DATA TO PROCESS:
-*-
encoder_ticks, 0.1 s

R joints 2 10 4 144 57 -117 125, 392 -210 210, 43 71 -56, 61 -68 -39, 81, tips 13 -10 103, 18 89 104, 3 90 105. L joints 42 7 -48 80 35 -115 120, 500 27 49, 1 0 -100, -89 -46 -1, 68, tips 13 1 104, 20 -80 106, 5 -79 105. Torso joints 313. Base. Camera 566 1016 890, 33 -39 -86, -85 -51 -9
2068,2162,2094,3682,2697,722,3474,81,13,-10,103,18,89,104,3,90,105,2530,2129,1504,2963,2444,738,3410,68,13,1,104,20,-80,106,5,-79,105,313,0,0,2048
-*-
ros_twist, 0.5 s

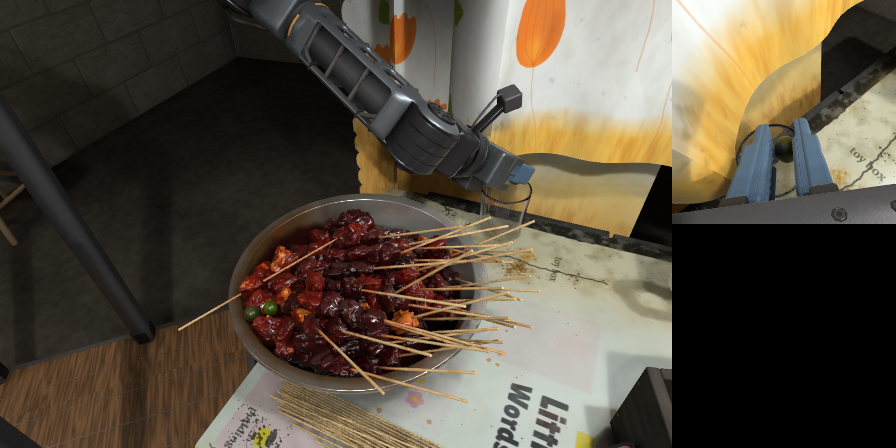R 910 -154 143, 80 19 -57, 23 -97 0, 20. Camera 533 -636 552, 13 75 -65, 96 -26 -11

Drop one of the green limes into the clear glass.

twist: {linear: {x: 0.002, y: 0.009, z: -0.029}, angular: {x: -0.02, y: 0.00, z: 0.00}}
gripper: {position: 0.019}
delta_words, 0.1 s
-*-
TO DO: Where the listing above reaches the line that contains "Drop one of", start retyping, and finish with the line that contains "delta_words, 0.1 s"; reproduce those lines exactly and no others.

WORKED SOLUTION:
Drop one of the green limes into the clear glass.

twist: {linear: {x: 0.002, y: 0.009, z: -0.029}, angular: {x: -0.02, y: 0.00, z: 0.00}}
gripper: {position: 0.019}
delta_words, 0.1 s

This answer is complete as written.